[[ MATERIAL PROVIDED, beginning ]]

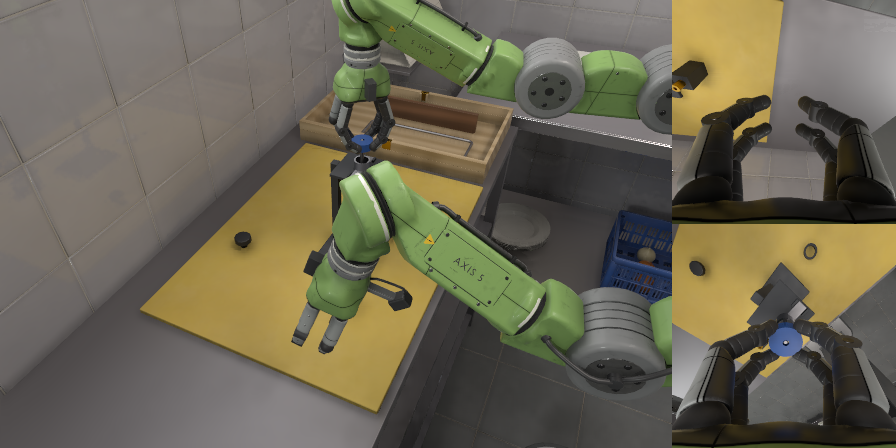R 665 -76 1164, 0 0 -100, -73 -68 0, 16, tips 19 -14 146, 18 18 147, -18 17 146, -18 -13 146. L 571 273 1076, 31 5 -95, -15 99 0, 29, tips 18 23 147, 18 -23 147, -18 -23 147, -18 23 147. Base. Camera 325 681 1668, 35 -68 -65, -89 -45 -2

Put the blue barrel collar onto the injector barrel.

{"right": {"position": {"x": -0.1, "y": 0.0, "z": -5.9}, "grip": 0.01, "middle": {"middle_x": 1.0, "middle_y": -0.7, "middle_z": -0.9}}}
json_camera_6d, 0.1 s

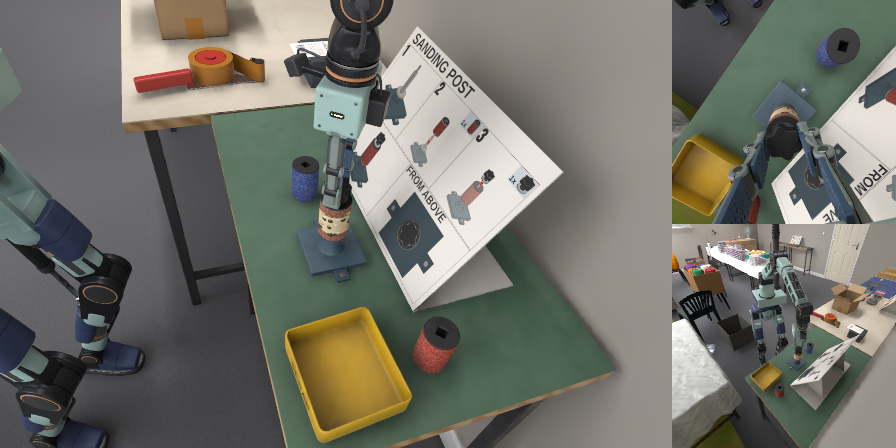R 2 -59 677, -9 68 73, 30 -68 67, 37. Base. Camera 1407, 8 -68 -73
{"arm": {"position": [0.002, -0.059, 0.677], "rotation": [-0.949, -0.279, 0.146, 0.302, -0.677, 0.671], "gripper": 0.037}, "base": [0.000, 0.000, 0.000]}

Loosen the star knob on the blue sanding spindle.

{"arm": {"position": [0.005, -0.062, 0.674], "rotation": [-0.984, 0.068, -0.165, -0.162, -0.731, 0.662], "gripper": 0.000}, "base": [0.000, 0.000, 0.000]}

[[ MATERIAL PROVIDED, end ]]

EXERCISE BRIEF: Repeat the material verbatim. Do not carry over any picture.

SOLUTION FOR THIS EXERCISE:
R 665 -76 1164, 0 0 -100, -73 -68 0, 16, tips 19 -14 146, 18 18 147, -18 17 146, -18 -13 146. L 571 273 1076, 31 5 -95, -15 99 0, 29, tips 18 23 147, 18 -23 147, -18 -23 147, -18 23 147. Base. Camera 325 681 1668, 35 -68 -65, -89 -45 -2

Put the blue barrel collar onto the injector barrel.

{"right": {"position": {"x": -0.1, "y": 0.0, "z": -5.9}, "grip": 0.01, "middle": {"middle_x": 1.0, "middle_y": -0.7, "middle_z": -0.9}}}
json_camera_6d, 0.1 s

R 2 -59 677, -9 68 73, 30 -68 67, 37. Base. Camera 1407, 8 -68 -73
{"arm": {"position": [0.002, -0.059, 0.677], "rotation": [-0.949, -0.279, 0.146, 0.302, -0.677, 0.671], "gripper": 0.037}, "base": [0.000, 0.000, 0.000]}

Loosen the star knob on the blue sanding spindle.

{"arm": {"position": [0.005, -0.062, 0.674], "rotation": [-0.984, 0.068, -0.165, -0.162, -0.731, 0.662], "gripper": 0.000}, "base": [0.000, 0.000, 0.000]}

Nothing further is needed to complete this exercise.